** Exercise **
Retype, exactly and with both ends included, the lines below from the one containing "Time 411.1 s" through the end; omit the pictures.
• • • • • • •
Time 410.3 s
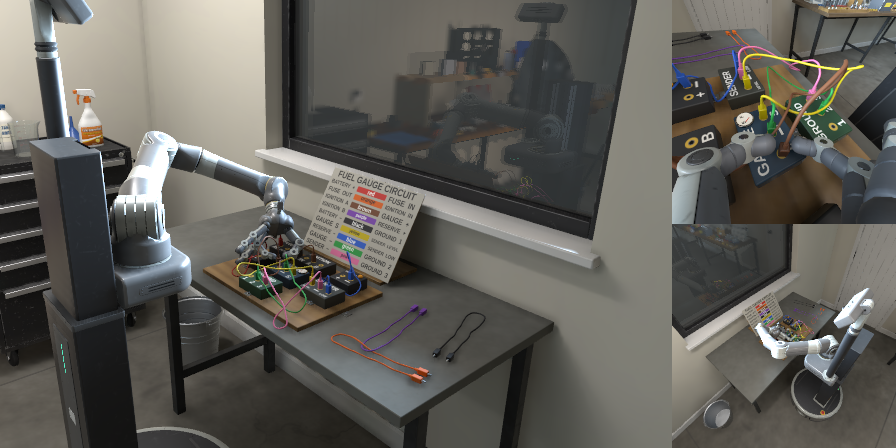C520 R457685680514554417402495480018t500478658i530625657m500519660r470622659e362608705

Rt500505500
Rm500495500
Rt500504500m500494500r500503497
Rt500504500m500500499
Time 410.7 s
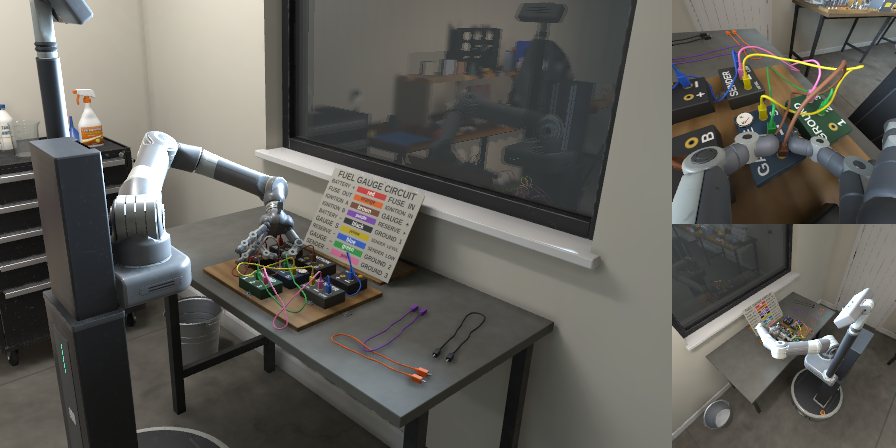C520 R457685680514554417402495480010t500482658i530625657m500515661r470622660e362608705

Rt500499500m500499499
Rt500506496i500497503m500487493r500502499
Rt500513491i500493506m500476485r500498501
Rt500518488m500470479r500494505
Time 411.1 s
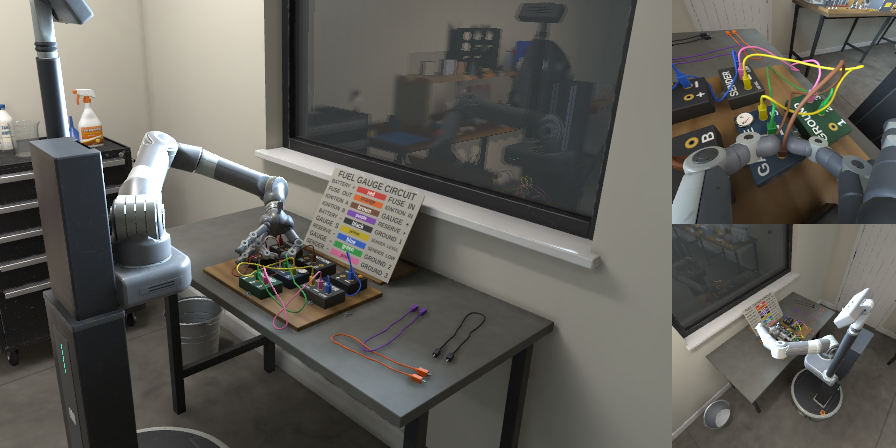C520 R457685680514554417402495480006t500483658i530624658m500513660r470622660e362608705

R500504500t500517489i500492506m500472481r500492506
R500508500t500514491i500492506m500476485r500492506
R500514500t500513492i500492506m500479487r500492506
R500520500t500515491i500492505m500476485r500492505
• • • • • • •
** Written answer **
Time 411.1 s
C520 R457685680514554417402495480006t500483658i530624658m500513660r470622660e362608705

R500504500t500517489i500492506m500472481r500492506
R500508500t500514491i500492506m500476485r500492506
R500514500t500513492i500492506m500479487r500492506
R500520500t500515491i500492505m500476485r500492505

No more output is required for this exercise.